If you are having trouble getting your child to do their schoolwork, they may benefit from an incentive system. You can have them trade in work for a specific reward or reward time on a device. Inviting your child into this process will help with adherence to the schedule. If they could pick their preferred and least preferred tasks, determine when they would do them, and help decide what an appropriate rewards might be, you may get more interest and compliance.
If you have found that your child’s screen time has increased dramatically, you are not alone. Some screen time is expected, after all, since it is how we are staying connected these days. But too much time on a phone, gaming device, or computer means they are spending far less time participating in other enriching activities.
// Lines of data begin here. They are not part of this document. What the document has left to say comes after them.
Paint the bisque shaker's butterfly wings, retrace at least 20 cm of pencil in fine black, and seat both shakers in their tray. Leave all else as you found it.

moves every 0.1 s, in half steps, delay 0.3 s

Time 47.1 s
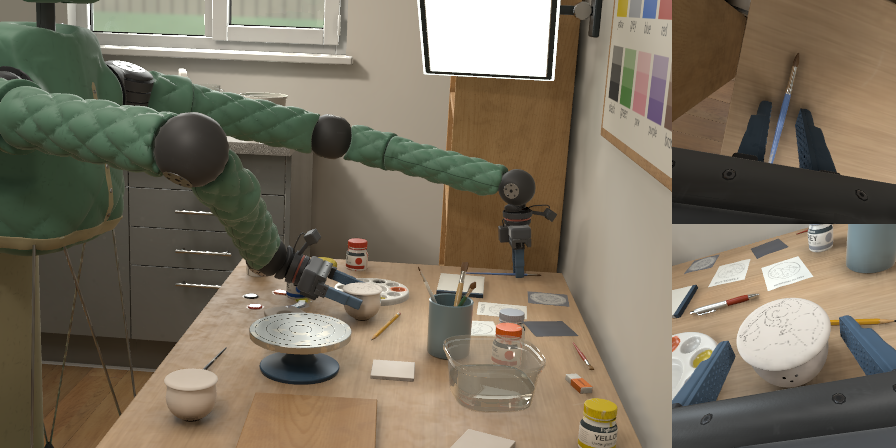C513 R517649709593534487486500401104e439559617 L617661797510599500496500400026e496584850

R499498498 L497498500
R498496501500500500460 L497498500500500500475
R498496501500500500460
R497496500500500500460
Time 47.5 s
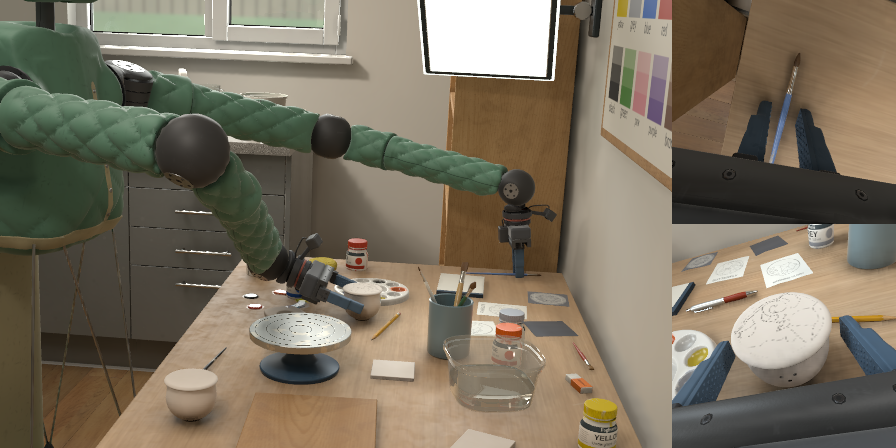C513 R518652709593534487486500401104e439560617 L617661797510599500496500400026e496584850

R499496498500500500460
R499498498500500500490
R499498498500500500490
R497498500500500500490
It may be difficult to reduce the amount of time your child has been on a screen without creating a fight or a meltdown. Try introducing other engaging activities from your category lists that give your child the same boosts that they think they are getting from their screen time. Exercise is an excellent replacement for screen time, and it is a great way to increase your child’s feel good chemicals. Exercise recommendations vary depending on the child’s age, but generally children should have at least one hour of purposeful exercise, with other physical activity throughout the day. This may be difficult to do, given our current restrictions. Creativity is highly encouraged! Make exercise a fun game. For example, how many jumping jacks can they do in a minute, or try dancing to their favorite song. A quick Internet search of “Go Noodle” will bring up many videos for you and your child. Now that some restrictions are lifted, going on nature walks is another great way to get exercise. You can also incentivize exercise time. For every hour of exercise, they may earn half an hour of screen time.
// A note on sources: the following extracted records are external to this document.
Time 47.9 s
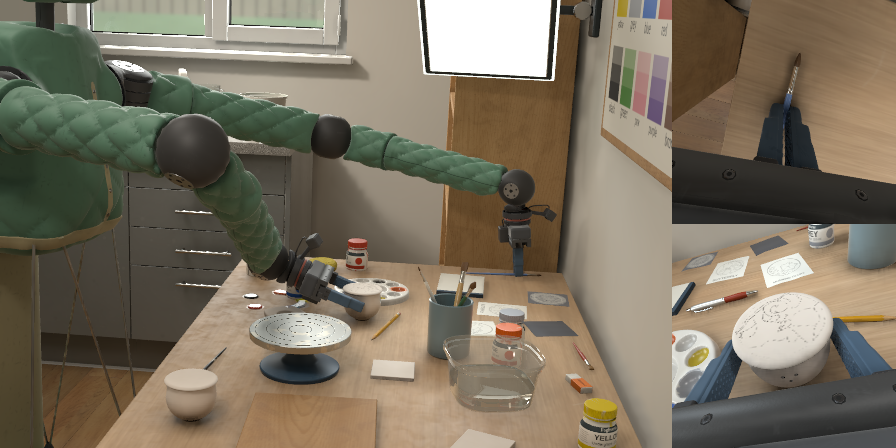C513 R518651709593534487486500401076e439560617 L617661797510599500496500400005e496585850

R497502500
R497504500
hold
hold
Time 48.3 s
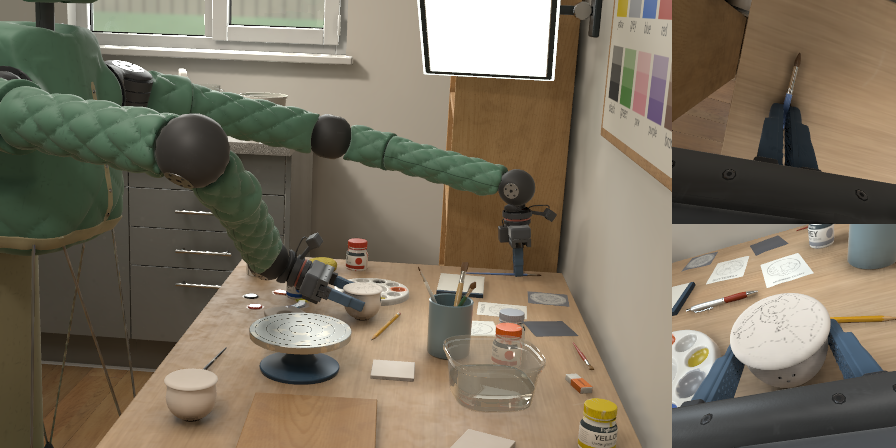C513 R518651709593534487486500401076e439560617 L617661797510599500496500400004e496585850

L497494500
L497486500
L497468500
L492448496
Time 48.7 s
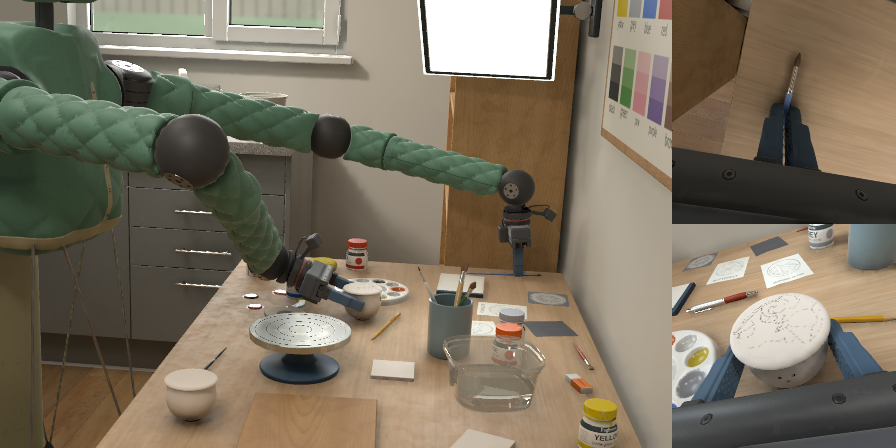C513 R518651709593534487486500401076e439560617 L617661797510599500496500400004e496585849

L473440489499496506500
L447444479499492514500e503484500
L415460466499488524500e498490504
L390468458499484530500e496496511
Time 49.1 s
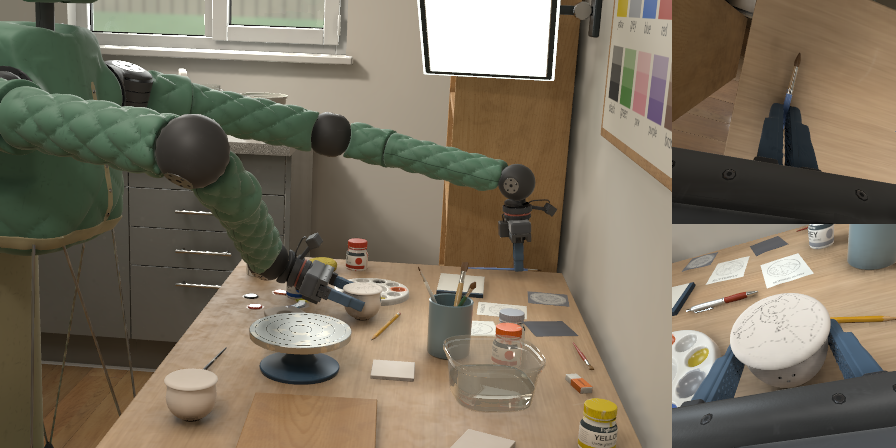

In addition to your child adapting to a new home routine, they may also have many questions about what is happening in the world today. Your child may have fears about themselves or their family members becoming sick. Validating your child’s concerns, and providing a safe place for fears and worries would be helpful. You can remind them about the principles of flattening the curve: that everyone is using physical distancing, washing their hands, monitoring their symptoms, and that healthcare professionals are working as hard as they can to keep everyone safe. They may be wondering when they can see their extended family, friends, and teachers again. Reassure them that, although it seems like these measures have been in place for a while, they are temporary. Things will return to normal when it is safe to do so. This would be a good opportunity for your child to use some screen time to communicate with their family and friends. And take it easy on yourself. You may not know all of the answers to your child’s questions and that is okay. Let them know that you’ll look for the answer and get back to them.
Your wellbeing is crucial in managing the stressors of this new normal. Children will take most of their cues from you. How you respond to our current new reality will have a big effect on your child. First and foremost, it is very important to take care of your emotional health. If you are finding that you are having a hard time coping, reach out to a family member, friend, a trusted co-worker, or a therapist. If you are neglecting your own needs, it will be more challenging to manage your family’s needs. These are unique and uncertain times for adults and children alike. Adding structure and routine can help provide some certainty and normalcy to an otherwise ever-changing landscape.